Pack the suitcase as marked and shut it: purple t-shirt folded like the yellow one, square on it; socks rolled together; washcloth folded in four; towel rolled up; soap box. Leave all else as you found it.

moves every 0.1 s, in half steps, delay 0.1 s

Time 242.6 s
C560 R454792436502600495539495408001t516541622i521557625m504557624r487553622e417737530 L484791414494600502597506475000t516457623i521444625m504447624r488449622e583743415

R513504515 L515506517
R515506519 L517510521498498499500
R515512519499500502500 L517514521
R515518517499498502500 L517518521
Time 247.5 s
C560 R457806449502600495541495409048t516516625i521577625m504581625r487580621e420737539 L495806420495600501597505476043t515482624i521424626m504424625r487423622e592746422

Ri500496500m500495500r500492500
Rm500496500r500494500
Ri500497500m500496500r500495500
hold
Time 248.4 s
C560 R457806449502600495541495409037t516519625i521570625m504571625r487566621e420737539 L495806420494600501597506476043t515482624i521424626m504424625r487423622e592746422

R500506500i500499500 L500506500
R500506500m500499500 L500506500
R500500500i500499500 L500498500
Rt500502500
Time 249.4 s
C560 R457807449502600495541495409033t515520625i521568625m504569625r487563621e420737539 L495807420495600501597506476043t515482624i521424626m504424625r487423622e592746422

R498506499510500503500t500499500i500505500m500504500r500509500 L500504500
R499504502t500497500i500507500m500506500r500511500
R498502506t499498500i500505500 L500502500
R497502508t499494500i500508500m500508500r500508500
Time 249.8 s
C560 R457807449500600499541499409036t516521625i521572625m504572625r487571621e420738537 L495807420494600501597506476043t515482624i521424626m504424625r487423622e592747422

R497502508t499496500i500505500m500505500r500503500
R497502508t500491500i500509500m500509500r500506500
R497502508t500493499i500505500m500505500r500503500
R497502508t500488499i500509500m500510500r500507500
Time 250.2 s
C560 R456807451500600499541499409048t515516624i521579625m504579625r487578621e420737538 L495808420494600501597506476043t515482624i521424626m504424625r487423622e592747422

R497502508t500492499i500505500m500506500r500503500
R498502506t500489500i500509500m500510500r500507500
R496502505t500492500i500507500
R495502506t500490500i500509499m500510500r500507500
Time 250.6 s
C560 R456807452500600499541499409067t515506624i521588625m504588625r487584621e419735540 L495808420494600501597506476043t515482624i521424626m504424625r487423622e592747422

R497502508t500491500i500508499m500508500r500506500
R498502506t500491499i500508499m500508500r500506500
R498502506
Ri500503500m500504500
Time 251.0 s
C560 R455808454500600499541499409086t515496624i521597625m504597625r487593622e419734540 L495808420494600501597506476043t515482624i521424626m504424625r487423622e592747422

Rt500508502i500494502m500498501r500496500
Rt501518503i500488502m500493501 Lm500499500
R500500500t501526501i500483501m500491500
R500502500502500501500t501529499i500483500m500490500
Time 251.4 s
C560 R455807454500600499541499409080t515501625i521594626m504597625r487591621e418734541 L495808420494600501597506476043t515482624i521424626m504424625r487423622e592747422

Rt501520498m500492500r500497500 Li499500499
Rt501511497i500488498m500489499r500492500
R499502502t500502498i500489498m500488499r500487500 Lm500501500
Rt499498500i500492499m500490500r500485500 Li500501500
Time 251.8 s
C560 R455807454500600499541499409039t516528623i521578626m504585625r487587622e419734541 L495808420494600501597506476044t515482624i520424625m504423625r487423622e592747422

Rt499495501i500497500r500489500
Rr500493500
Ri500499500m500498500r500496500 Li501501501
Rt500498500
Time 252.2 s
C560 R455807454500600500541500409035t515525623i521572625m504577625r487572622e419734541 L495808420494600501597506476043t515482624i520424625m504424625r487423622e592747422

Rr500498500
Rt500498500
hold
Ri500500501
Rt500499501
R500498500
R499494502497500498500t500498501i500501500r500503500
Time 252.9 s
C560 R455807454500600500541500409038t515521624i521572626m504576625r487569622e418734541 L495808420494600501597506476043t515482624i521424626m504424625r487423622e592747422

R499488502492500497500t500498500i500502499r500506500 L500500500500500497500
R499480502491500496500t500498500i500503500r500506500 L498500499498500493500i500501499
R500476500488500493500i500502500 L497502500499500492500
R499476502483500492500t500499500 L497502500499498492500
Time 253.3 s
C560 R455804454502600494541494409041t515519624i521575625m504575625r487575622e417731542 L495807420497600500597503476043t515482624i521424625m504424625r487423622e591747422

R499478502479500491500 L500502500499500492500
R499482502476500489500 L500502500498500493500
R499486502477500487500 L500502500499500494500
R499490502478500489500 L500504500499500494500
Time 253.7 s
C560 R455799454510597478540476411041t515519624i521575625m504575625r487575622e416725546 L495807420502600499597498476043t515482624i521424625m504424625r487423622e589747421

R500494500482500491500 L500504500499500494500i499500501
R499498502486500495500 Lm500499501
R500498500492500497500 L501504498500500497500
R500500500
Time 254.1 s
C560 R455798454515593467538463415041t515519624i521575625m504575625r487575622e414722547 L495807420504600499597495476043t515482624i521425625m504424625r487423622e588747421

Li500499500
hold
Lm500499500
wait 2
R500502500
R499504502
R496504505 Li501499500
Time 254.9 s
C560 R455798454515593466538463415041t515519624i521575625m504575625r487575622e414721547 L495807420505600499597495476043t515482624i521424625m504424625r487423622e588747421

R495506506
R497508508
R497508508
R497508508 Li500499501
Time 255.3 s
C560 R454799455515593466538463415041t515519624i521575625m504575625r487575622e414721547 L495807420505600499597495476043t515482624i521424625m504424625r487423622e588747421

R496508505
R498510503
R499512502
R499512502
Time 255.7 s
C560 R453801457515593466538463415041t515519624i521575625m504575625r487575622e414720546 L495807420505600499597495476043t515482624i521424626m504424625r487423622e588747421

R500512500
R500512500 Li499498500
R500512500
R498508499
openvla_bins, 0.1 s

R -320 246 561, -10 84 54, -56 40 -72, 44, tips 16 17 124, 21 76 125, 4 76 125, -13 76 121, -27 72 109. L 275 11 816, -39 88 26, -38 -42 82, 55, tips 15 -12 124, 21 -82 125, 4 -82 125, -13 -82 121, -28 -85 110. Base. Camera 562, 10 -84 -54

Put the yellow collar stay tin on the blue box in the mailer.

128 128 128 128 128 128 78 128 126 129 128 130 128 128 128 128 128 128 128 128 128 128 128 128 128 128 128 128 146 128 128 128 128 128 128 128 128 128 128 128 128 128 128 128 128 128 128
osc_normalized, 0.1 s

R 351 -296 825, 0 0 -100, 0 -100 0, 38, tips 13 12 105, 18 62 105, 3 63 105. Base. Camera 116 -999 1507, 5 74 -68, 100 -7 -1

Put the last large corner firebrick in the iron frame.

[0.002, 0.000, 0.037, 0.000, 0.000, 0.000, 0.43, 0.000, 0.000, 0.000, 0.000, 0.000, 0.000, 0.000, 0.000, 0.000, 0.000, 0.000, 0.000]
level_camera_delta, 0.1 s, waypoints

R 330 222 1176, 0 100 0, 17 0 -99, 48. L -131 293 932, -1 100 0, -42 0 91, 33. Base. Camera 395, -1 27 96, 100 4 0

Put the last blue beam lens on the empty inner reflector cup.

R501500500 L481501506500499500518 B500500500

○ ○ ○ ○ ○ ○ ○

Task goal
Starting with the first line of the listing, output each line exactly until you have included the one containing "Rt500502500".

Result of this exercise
Pack the suitcase as marked and shut it: purple t-shirt folded like the yellow one, square on it; socks rolled together; washcloth folded in four; towel rolled up; soap box. Leave all else as you found it.

moves every 0.1 s, in half steps, delay 0.1 s

Time 242.6 s
C560 R454792436502600495539495408001t516541622i521557625m504557624r487553622e417737530 L484791414494600502597506475000t516457623i521444625m504447624r488449622e583743415

R513504515 L515506517
R515506519 L517510521498498499500
R515512519499500502500 L517514521
R515518517499498502500 L517518521
Time 247.5 s
C560 R457806449502600495541495409048t516516625i521577625m504581625r487580621e420737539 L495806420495600501597505476043t515482624i521424626m504424625r487423622e592746422

Ri500496500m500495500r500492500
Rm500496500r500494500
Ri500497500m500496500r500495500
hold
Time 248.4 s
C560 R457806449502600495541495409037t516519625i521570625m504571625r487566621e420737539 L495806420494600501597506476043t515482624i521424626m504424625r487423622e592746422

R500506500i500499500 L500506500
R500506500m500499500 L500506500
R500500500i500499500 L500498500
Rt500502500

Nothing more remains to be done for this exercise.